People read the victims' names of the 9/11 Empty Sky memorial at sunrise across from New York's Lower Manhattan and One World Trade Center, in Liberty State Park in Jersey City, New Jersey, September 11, 2015.
ReutersOn Sept. 11, 2001, the U.S. experienced the bloodiest terrorist attack in its history when al-Qaida terrorists destroyed the World Trade Center in New York and significantly damaged the Pentagon building in Washington, D.C. As a result almost 3,000 people lost their lives.
Information about how many Russian and other post-Soviet nationals died in the Sept. 11 terrorist attacks varies. The names of 18 victims are immortalized on a monument in Asser Levy Park in Brooklyn, but other sources say there were more victims. According to Valery Savinkin, founder of the September 11 Family Group, about 100 Russian speakers perished in the terrorist act.
The south tower of New York's World Trade Center begins to collapse after a terrorist attack on the buildings / Gulnara Samoilova/AP
Valery Savinkin himself, an immigrant from Odessa, lost his 21-year-old son on Sept. 11. "I simply saw everything with my own eyes, not on television," Savinkin told the Russian 5 Channel TV station in 2015 (he saw the fire and the collapse of the towers from the window of a neighboring building). "How first the south tower fell, then the north tower." The Savinkin family have preserved their son's room the way it was on Sept. 11, 2001. Each time they travel they bring their son a souvenir and place it on his desk.
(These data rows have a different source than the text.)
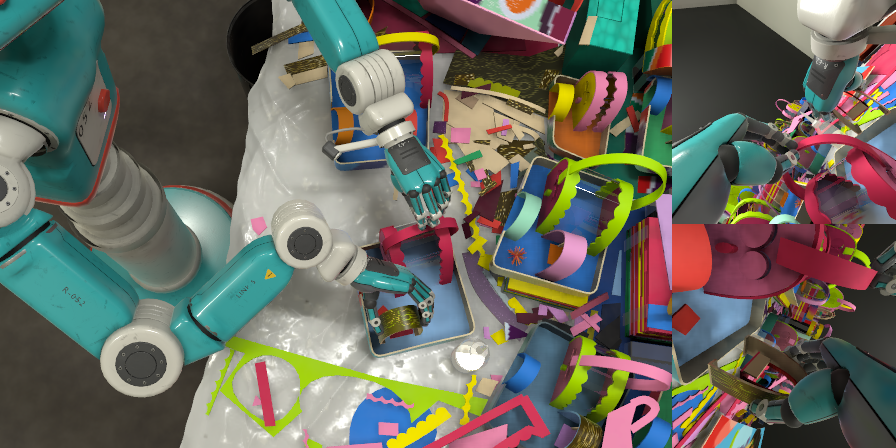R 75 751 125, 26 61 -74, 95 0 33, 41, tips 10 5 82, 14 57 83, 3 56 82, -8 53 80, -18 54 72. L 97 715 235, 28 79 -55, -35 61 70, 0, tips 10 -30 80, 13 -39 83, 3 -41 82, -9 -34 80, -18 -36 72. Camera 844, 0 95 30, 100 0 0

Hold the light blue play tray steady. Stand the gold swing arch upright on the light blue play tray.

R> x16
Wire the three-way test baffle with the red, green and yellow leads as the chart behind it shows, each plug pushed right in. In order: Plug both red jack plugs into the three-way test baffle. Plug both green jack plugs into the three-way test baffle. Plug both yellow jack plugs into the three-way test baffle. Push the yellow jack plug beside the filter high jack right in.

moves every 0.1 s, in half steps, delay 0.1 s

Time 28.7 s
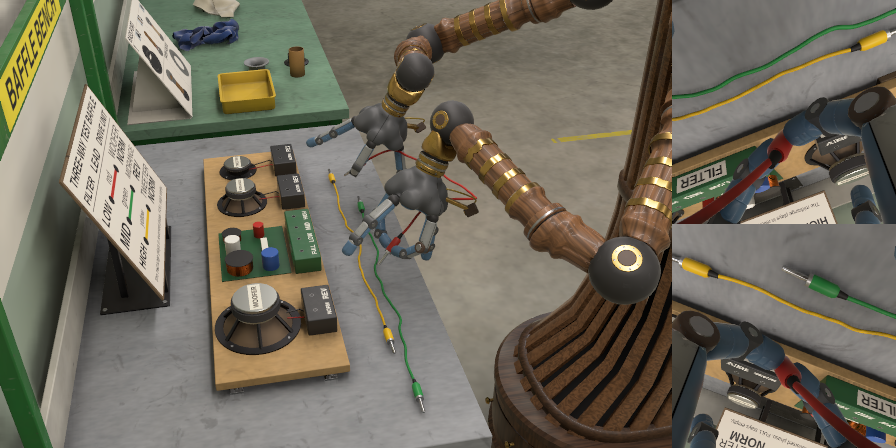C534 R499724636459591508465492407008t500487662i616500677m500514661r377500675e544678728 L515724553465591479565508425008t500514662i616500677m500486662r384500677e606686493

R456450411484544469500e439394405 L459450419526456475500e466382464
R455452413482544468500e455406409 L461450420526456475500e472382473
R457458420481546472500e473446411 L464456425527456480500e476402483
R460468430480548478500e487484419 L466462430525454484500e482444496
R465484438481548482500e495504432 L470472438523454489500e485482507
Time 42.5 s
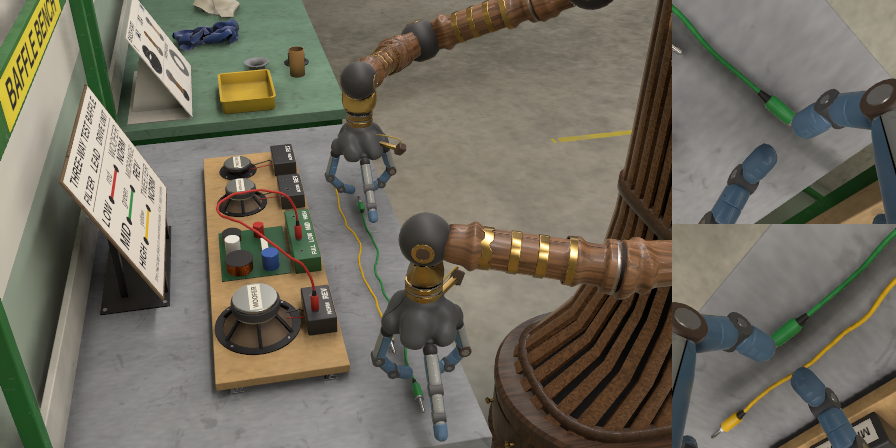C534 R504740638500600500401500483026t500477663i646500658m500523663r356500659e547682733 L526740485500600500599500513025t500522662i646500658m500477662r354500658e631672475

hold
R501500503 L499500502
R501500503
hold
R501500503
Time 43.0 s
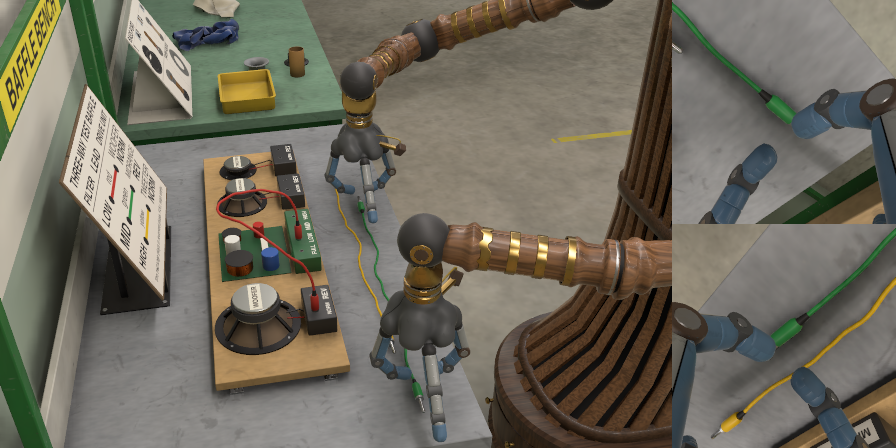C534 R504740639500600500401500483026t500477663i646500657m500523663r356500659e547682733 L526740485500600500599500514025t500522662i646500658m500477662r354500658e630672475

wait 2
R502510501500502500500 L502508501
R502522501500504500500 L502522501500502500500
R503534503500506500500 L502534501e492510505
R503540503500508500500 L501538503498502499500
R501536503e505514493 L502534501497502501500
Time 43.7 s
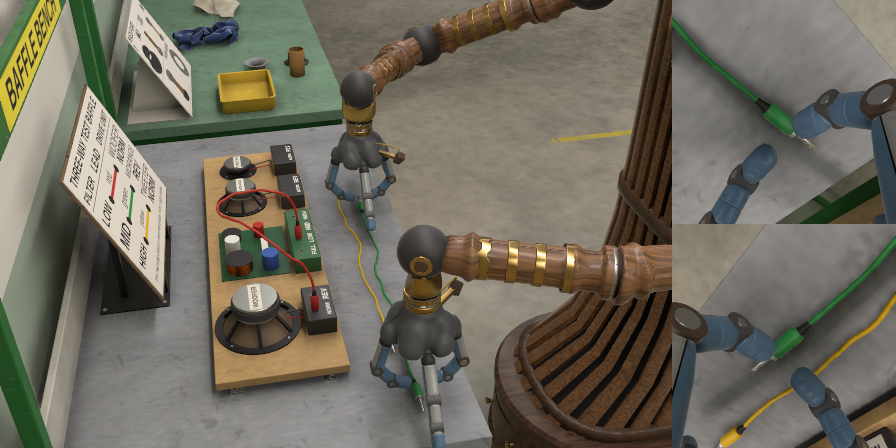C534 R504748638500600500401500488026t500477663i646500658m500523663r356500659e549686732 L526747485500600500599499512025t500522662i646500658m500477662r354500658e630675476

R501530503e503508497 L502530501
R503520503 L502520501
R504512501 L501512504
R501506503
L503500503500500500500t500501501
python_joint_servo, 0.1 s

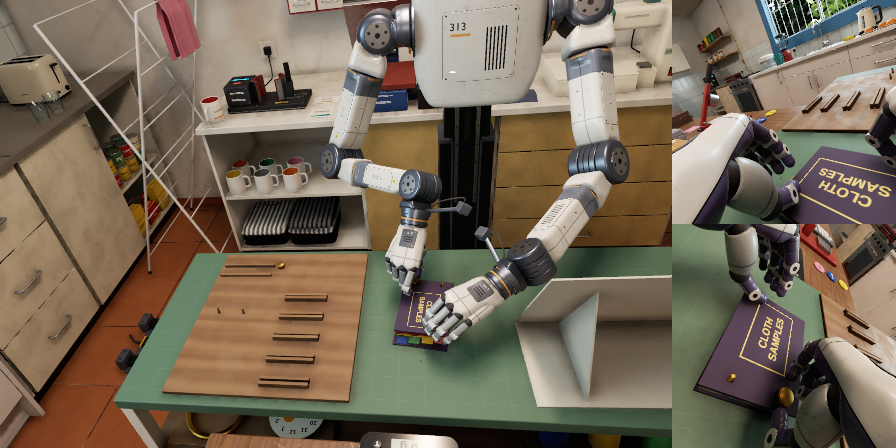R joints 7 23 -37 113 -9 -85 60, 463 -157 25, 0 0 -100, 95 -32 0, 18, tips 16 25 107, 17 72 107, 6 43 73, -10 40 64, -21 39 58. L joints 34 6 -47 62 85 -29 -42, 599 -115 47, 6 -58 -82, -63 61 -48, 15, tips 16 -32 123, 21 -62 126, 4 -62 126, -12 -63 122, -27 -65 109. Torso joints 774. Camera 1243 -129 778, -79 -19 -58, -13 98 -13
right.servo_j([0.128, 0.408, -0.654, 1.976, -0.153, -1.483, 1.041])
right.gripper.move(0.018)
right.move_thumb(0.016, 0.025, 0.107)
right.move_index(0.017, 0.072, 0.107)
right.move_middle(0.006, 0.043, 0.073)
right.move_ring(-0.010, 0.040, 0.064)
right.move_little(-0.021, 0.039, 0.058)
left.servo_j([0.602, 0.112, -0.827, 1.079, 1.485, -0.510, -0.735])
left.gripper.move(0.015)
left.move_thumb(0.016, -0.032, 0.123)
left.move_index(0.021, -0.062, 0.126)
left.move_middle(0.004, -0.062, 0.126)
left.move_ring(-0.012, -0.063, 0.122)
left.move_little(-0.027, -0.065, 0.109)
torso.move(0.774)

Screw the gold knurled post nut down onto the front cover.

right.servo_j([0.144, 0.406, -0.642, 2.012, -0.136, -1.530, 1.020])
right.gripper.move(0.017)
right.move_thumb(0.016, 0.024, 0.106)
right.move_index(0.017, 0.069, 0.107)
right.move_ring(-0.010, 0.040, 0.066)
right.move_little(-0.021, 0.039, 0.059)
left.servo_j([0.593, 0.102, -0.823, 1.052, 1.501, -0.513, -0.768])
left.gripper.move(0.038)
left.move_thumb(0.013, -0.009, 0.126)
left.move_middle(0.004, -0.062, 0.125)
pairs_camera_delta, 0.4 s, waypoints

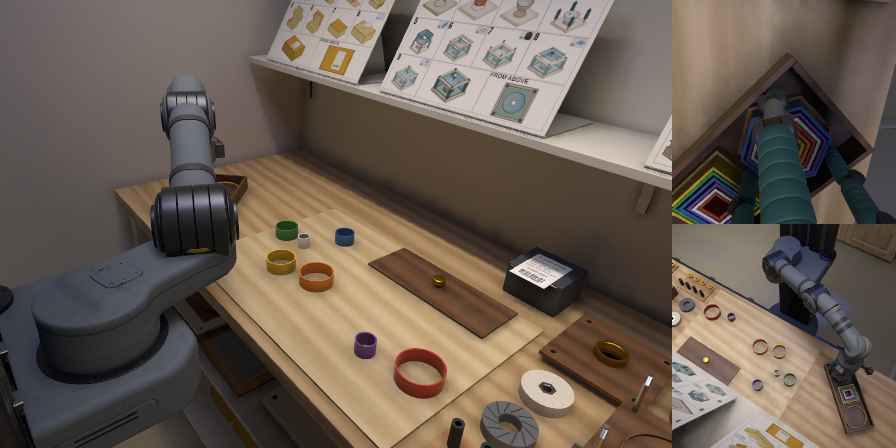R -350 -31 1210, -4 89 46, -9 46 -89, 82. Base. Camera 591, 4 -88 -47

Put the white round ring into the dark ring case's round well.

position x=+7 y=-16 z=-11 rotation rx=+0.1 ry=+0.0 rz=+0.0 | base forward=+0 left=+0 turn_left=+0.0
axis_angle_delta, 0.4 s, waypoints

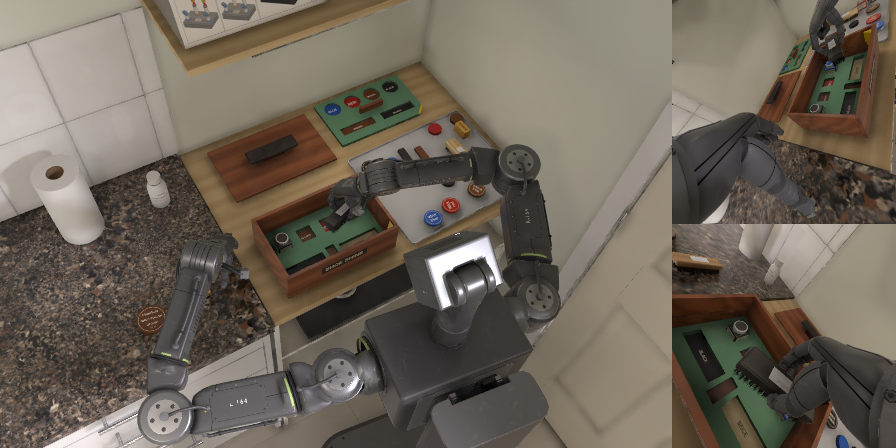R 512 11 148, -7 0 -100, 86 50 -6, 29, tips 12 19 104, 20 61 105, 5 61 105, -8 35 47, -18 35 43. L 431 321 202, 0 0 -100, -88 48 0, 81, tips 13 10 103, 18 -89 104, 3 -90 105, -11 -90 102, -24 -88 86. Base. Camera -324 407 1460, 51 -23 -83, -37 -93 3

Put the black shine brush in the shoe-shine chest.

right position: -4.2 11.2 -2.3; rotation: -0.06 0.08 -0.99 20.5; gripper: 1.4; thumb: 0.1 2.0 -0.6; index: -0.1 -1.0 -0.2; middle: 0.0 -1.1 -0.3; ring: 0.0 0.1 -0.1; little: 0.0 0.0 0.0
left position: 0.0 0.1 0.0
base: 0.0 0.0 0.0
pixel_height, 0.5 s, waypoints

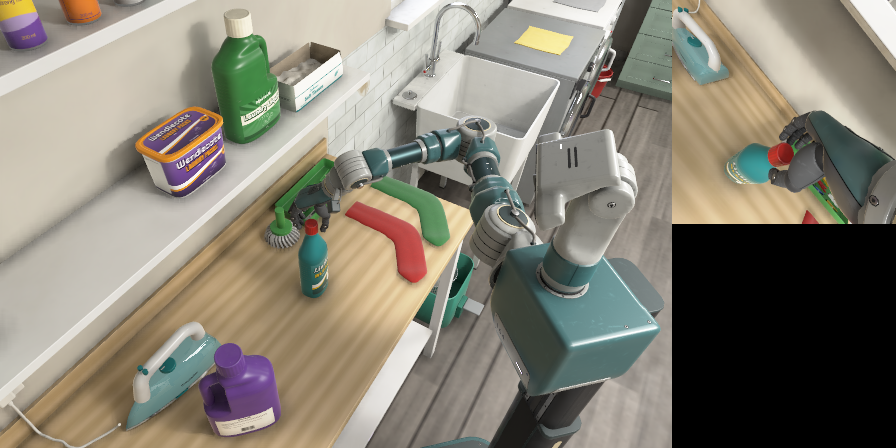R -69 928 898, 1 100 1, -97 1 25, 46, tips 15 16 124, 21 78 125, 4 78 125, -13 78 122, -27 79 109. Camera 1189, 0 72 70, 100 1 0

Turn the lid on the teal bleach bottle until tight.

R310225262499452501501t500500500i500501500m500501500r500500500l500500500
As soon as Gulnar Samoilova, a native of Ufa (725 miles east of Moscow) and a photo editor at Associated Press in New York, found out about the terrorist act, she grabbed her camera and rushed to where the crowd was running from: the World Trade Center. Samoilova photographed the first tower collapsing and then the wave of wreckage and dust filling the surroundings. She fell. "There was nothing but darkness. I began suffocating, thinking that I had been buried alive," RIA Novosti quoted the photographer as saying. But it turned out that she was not hurt and she continued photographing.
People make their way amid debris near the World Trade Center in New York, Sept. 11, 2001 / Gulnara Samoilova/AP
Samoilova was shooting with color film but the photos came out black and white: Due to the cement dust, the entire island of Manhattan became dichromatic. The following day Samoilova's photographs, which showed frightened people running about town looking for their loved ones, appeared in all the international mass media sources. But for her the stress that she had gone through was too strong: After 9/11 she abandoned news journalism. That day she did not take photos of the deceased and those who jumped out of the burning Twin Towers. "I just couldn't do it," said Samoilova.
News of the terrorist act reached businessman Grigory Vishnyakov only when he arrived in Manhattan from New Jersey, where he lived. In an interview with the Social Control publication he speaks about the panic reigning in the city. "Some idiots were sending messages that other buildings in the city were mined. It was a canard."
People make their way amid debris near the World Trade Center in New York, Sept. 11, 2001 / Gulnara Samoilova/AP
The businessman remembers that on Sept. 11 two of his friends accidently did not show up at the World Trade Center, where they worked. "One friend had an office in one of the twin towers. The evening before he drank too much at the Russian Samovar restaurant and woke up at one in the afternoon. He was horrified by the fact that he had missed half a day of work. But when he found out what had happened to the towers, he realized he had been reborn."
Another friend of Vishnyakov's, a man named Vinogradov, had been driving to work and was stopped by a policeman for speeding. A few weeks later in court he thanked the policeman, who had basically saved his life.
In September 2001 journalist Veronika Kutsyllo, who was working at the Kommersant newspaper, came to New York on vacation with her mother. Like many Americans and tourists she watched the terrorist attack from the roof of a skyscraper in lower Manhattan, where she was staying.
"When we watched the burning twins and saw the first tower falling the American 'Oh, my God!' and my mother's 'O, Gospodi!' (Oh, Lord!) sounded exactly the same," Kutsyllo wrote in the newspaper. She was amazed by the feeling of unity that took hold of New York after 9/11, both the residents and the guests. "You cannot experience something like this together with the American people and not understand that they are exactly like us," she wrote.
"Almost immediately afterwards [after everyone found out about the terrorist acts – RBTH] our friends came over to our place and we all started speaking just like in a Moscow kitchen," Alexei Pimenov, who in 2001 was teaching Russian history at George Mason University, told Voice of America.
Pimenov said that his and his friends' first reaction was one of confusion: "What will happen now? War? With whom? And how will it change everything around us? The pain came afterwards." For Pimenov, the historical meaning of the tragic event was and is still unclear.